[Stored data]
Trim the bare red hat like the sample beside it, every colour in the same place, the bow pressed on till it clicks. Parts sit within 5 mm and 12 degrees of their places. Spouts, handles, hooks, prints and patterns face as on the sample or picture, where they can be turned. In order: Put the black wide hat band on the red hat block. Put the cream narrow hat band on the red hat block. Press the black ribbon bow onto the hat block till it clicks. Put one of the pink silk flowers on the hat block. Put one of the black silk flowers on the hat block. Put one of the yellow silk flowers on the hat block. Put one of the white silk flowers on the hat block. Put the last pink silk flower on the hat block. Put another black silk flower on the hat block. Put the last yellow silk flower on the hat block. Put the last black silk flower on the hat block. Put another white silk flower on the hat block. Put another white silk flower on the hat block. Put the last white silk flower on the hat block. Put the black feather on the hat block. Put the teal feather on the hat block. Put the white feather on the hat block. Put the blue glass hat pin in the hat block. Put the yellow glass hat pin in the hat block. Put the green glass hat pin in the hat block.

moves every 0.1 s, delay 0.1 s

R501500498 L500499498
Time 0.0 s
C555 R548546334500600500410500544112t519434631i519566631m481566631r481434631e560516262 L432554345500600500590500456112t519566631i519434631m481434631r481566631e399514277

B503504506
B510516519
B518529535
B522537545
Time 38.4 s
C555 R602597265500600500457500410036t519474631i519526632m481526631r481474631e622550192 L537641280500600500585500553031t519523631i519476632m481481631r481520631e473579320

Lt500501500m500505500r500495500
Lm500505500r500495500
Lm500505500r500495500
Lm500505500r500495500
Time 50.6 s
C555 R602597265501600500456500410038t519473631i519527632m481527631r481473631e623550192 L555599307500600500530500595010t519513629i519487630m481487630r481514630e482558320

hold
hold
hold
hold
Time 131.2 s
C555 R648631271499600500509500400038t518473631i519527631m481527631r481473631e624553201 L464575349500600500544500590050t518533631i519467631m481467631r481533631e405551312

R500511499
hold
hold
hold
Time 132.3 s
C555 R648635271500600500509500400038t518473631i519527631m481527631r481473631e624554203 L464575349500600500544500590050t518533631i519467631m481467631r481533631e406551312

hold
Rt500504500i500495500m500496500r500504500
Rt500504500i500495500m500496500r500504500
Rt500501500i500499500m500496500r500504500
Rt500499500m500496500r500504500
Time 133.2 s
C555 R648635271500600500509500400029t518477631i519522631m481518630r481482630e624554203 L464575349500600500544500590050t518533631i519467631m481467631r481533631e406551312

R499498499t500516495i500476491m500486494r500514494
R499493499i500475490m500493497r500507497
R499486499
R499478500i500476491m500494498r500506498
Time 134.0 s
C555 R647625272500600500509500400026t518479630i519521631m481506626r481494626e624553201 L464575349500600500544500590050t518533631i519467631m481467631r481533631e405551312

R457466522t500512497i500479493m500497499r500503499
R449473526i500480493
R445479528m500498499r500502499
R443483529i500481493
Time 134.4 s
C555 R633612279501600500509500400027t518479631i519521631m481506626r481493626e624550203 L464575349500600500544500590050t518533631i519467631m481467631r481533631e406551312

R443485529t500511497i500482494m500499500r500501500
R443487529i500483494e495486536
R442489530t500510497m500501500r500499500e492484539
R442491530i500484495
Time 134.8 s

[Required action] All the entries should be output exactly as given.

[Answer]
Trim the bare red hat like the sample beside it, every colour in the same place, the bow pressed on till it clicks. Parts sit within 5 mm and 12 degrees of their places. Spouts, handles, hooks, prints and patterns face as on the sample or picture, where they can be turned. In order: Put the black wide hat band on the red hat block. Put the cream narrow hat band on the red hat block. Press the black ribbon bow onto the hat block till it clicks. Put one of the pink silk flowers on the hat block. Put one of the black silk flowers on the hat block. Put one of the yellow silk flowers on the hat block. Put one of the white silk flowers on the hat block. Put the last pink silk flower on the hat block. Put another black silk flower on the hat block. Put the last yellow silk flower on the hat block. Put the last black silk flower on the hat block. Put another white silk flower on the hat block. Put another white silk flower on the hat block. Put the last white silk flower on the hat block. Put the black feather on the hat block. Put the teal feather on the hat block. Put the white feather on the hat block. Put the blue glass hat pin in the hat block. Put the yellow glass hat pin in the hat block. Put the green glass hat pin in the hat block.

moves every 0.1 s, delay 0.1 s

R501500498 L500499498
Time 0.0 s
C555 R548546334500600500410500544112t519434631i519566631m481566631r481434631e560516262 L432554345500600500590500456112t519566631i519434631m481434631r481566631e399514277

B503504506
B510516519
B518529535
B522537545
Time 38.4 s
C555 R602597265500600500457500410036t519474631i519526632m481526631r481474631e622550192 L537641280500600500585500553031t519523631i519476632m481481631r481520631e473579320

Lt500501500m500505500r500495500
Lm500505500r500495500
Lm500505500r500495500
Lm500505500r500495500
Time 50.6 s
C555 R602597265501600500456500410038t519473631i519527632m481527631r481473631e623550192 L555599307500600500530500595010t519513629i519487630m481487630r481514630e482558320

hold
hold
hold
hold
Time 131.2 s
C555 R648631271499600500509500400038t518473631i519527631m481527631r481473631e624553201 L464575349500600500544500590050t518533631i519467631m481467631r481533631e405551312

R500511499
hold
hold
hold
Time 132.3 s
C555 R648635271500600500509500400038t518473631i519527631m481527631r481473631e624554203 L464575349500600500544500590050t518533631i519467631m481467631r481533631e406551312

hold
Rt500504500i500495500m500496500r500504500
Rt500504500i500495500m500496500r500504500
Rt500501500i500499500m500496500r500504500
Rt500499500m500496500r500504500
Time 133.2 s
C555 R648635271500600500509500400029t518477631i519522631m481518630r481482630e624554203 L464575349500600500544500590050t518533631i519467631m481467631r481533631e406551312

R499498499t500516495i500476491m500486494r500514494
R499493499i500475490m500493497r500507497
R499486499
R499478500i500476491m500494498r500506498
Time 134.0 s
C555 R647625272500600500509500400026t518479630i519521631m481506626r481494626e624553201 L464575349500600500544500590050t518533631i519467631m481467631r481533631e405551312

R457466522t500512497i500479493m500497499r500503499
R449473526i500480493
R445479528m500498499r500502499
R443483529i500481493
Time 134.4 s
C555 R633612279501600500509500400027t518479631i519521631m481506626r481493626e624550203 L464575349500600500544500590050t518533631i519467631m481467631r481533631e406551312

R443485529t500511497i500482494m500499500r500501500
R443487529i500483494e495486536
R442489530t500510497m500501500r500499500e492484539
R442491530i500484495
Time 134.8 s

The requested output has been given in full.